Après la lettre d'Éric Ciotti à Yaël Braun-Pivet, la présidente de l'Assemblée nationale, demandant le retour de la cravate obligatoire dans l'hémicycle, les femmes députées de la France insoumise arrivent ce mardi après-midi cravatées.

Parmi les participantes à ce happening quelques minutes avant les questions au gouvernement, on compte notamment Mathilde Panot, la présidente du groupe LFI-Nupes.

"Pied de nez" pour Clémentine Autain

"Quand un certain nombre de femmes s’expriment dans l’hémicycle, il y a des remarques sur le fait que les voix sont trop hautes, que nous sommes mal habillées... Ils s’habitueront!", a lancé devant les journalistes la députée du Val-de-Marne et présidente de groupe.

Sa collègue, Clémentine Autain, y voit elle "un pied de nez" aux critiques tandis que Clémence Guetté, se demande si elle doit être cravatée, "comme la droite le demande, pour être respectée".
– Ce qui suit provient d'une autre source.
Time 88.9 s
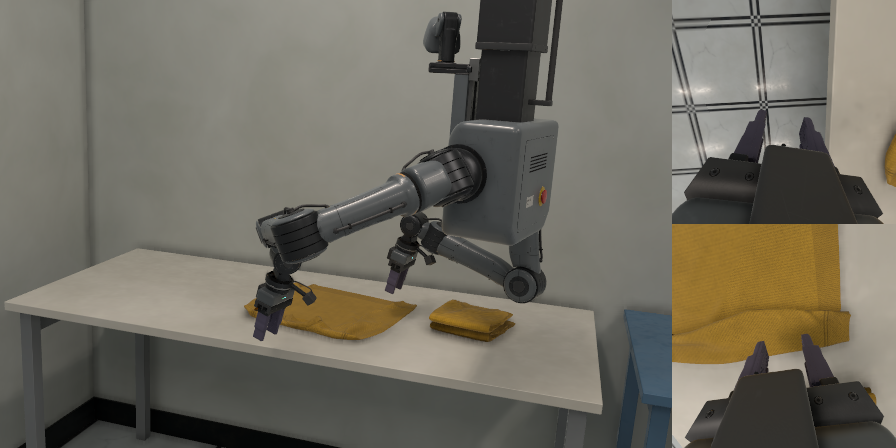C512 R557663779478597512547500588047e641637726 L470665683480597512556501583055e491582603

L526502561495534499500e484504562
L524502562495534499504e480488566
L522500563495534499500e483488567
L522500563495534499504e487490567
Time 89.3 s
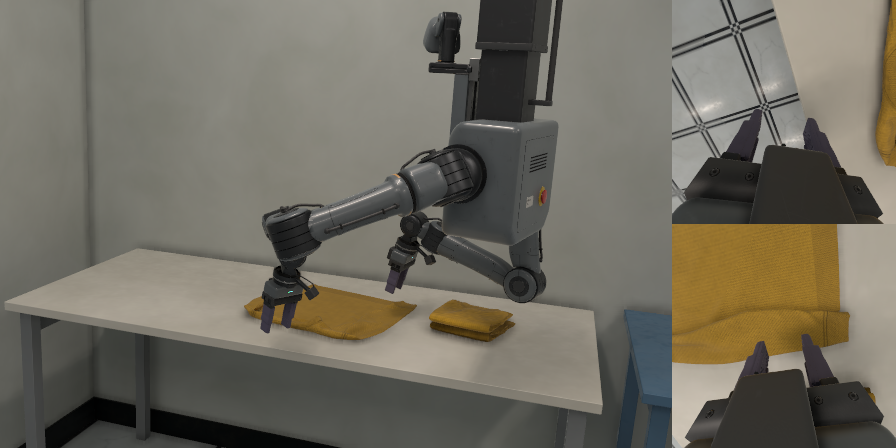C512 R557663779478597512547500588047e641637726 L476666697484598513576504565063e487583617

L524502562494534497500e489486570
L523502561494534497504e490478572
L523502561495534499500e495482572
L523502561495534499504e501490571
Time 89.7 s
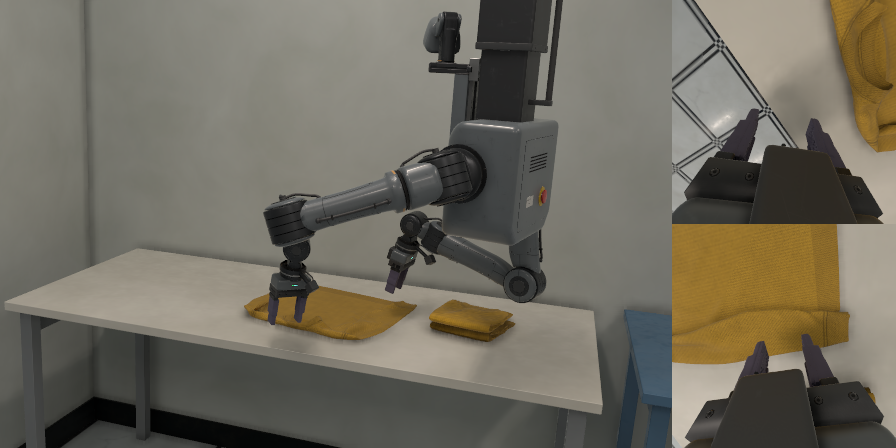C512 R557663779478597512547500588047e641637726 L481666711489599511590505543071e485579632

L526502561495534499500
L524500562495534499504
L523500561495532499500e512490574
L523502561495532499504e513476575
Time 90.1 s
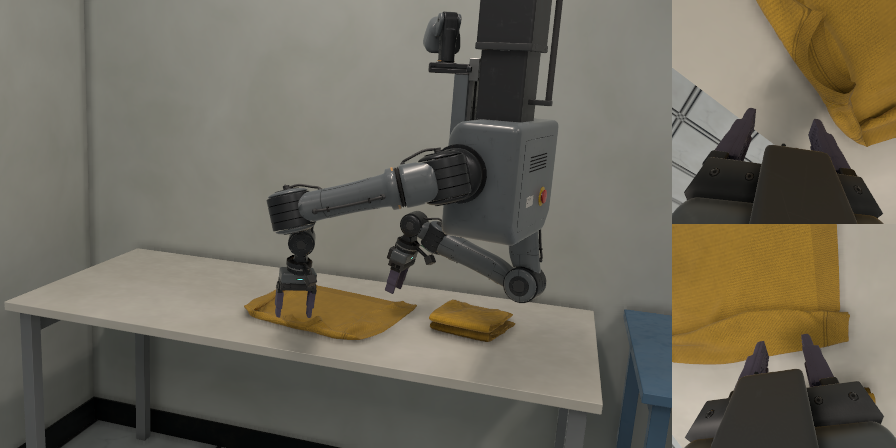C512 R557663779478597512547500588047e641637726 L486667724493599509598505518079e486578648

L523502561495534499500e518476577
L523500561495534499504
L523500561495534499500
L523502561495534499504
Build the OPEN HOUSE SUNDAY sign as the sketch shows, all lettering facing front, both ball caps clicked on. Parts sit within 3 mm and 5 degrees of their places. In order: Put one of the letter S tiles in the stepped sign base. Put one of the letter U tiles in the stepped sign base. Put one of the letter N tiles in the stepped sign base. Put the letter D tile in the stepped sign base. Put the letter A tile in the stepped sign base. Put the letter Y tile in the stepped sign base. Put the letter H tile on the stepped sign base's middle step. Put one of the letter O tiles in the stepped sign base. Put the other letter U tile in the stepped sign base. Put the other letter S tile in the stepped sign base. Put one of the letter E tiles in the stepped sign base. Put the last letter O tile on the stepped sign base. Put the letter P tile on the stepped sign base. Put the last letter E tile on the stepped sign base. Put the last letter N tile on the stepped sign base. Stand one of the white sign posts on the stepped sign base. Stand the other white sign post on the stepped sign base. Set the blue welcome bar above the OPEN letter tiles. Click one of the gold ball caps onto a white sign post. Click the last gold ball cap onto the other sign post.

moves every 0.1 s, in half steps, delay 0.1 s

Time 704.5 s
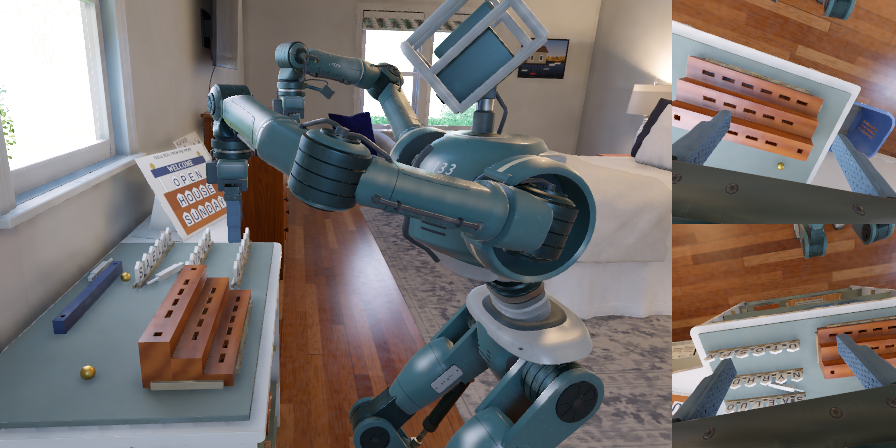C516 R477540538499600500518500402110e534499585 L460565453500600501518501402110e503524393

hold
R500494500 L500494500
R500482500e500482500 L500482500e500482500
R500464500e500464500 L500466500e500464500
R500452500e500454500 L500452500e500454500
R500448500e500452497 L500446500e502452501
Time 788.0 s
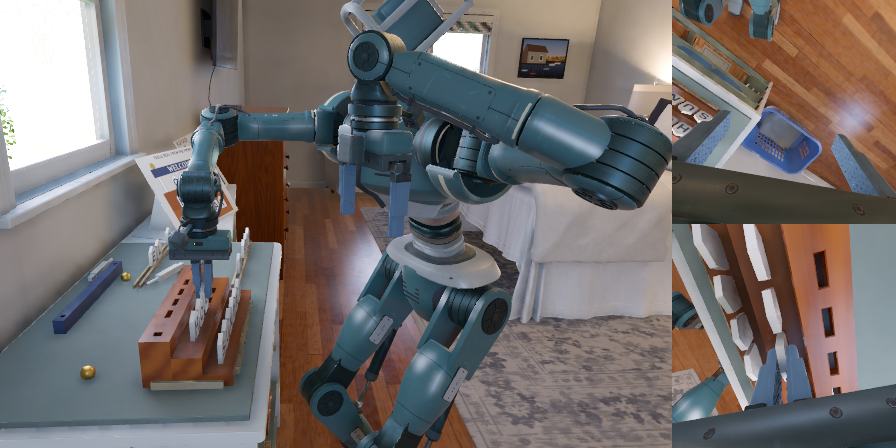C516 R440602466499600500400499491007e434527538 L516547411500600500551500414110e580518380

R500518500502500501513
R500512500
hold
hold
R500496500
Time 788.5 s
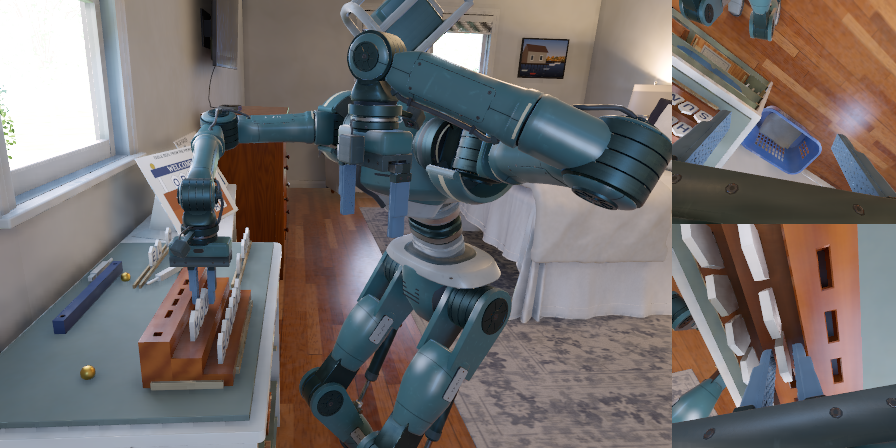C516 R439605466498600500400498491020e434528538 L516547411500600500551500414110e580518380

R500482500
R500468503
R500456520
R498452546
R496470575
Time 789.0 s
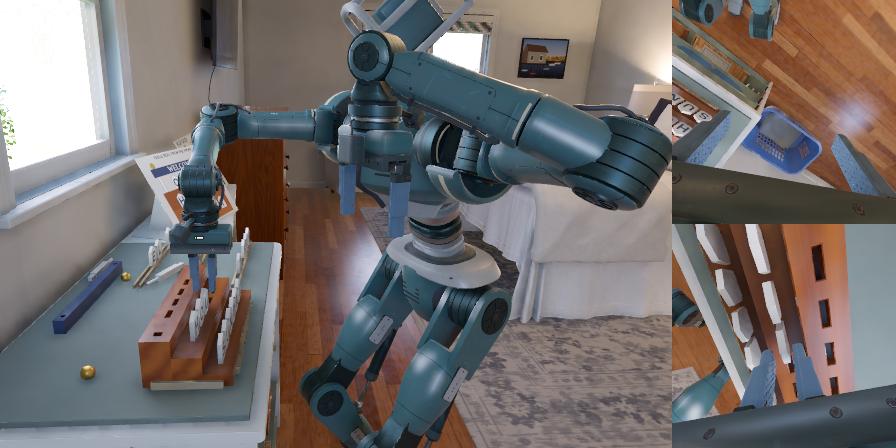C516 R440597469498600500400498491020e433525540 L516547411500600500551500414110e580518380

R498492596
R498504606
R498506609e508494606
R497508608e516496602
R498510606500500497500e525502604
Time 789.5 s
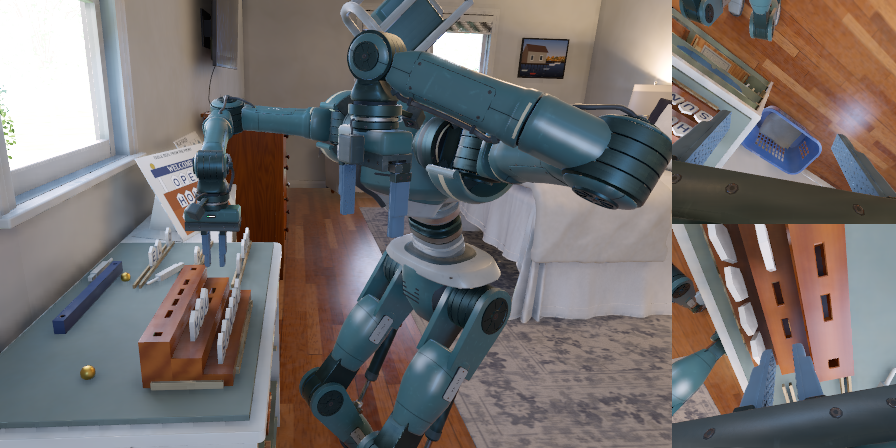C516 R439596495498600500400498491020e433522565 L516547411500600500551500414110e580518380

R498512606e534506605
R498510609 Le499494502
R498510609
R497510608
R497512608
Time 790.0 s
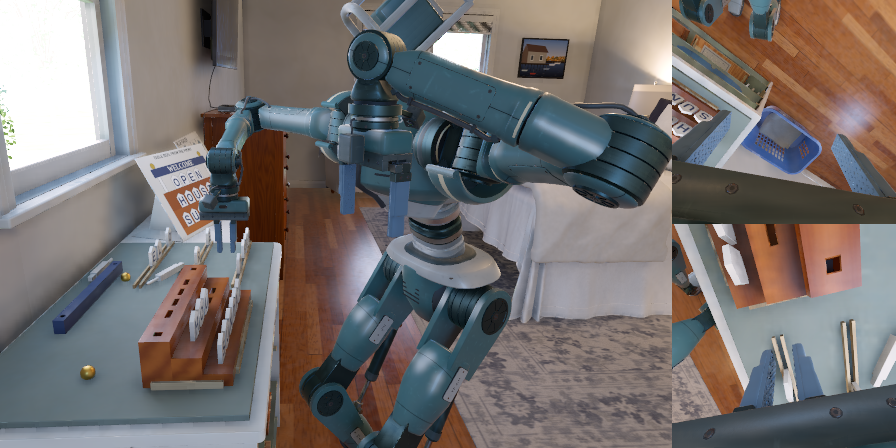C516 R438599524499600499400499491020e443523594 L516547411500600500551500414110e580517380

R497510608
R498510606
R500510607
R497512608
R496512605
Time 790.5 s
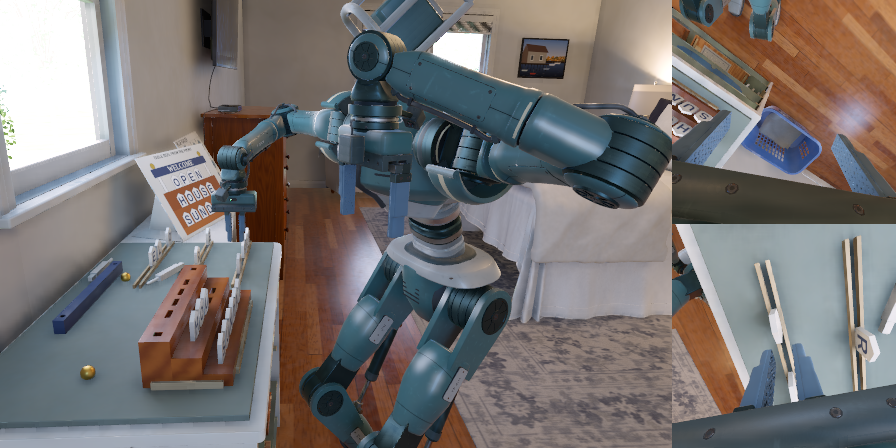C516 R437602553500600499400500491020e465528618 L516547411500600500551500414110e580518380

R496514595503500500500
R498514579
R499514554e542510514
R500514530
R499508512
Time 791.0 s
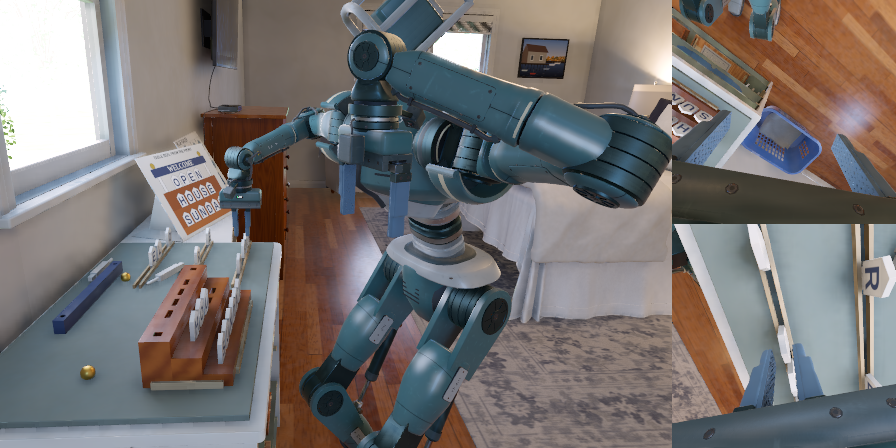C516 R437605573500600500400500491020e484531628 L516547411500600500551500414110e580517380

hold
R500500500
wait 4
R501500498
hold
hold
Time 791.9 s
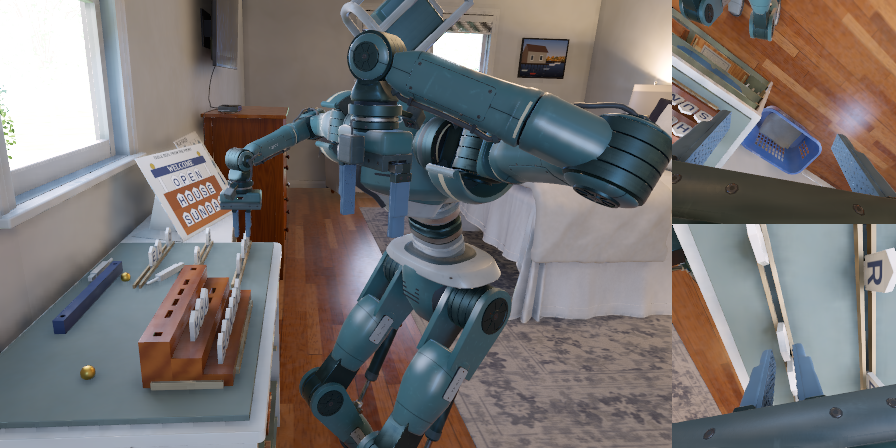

Face au "relâchement vestimentaire" important depuis "le début de cette nouvelle législature, déjà présent sous la précédente", "mais grandement amplifié", le député LR compte, lui, sur le retour du port de la cravate dans le règlement de l'Assemblée nationale.

Depuis 2017, elle n'est plus obligatoire à l'Assemblée nationale. Avant, un huissier pouvait empêcher les députés d'accéder à la séance en l'absence du précieux accessoire.

"Une question loin d'être anodine" pour Louis Boyard

Cette demande n'a guère été du goût de Louis Boyard, le plus jeune député métropolitain et lui aussi insoumis.

"Porter des costumes aux prix exorbitants (...) témoigne d'un luxe indécent au regard de l'explosion de la pauvreté dans notre pays", a fustigé l'élu dans une lettre adressée également à la présidente du Palais-Bourbon.

"Les costumes des députés dont le prix excède parfois même le montant d'un Smic renvoient une image déplorable de notre Assemblée", avance encore le député dans son courrier.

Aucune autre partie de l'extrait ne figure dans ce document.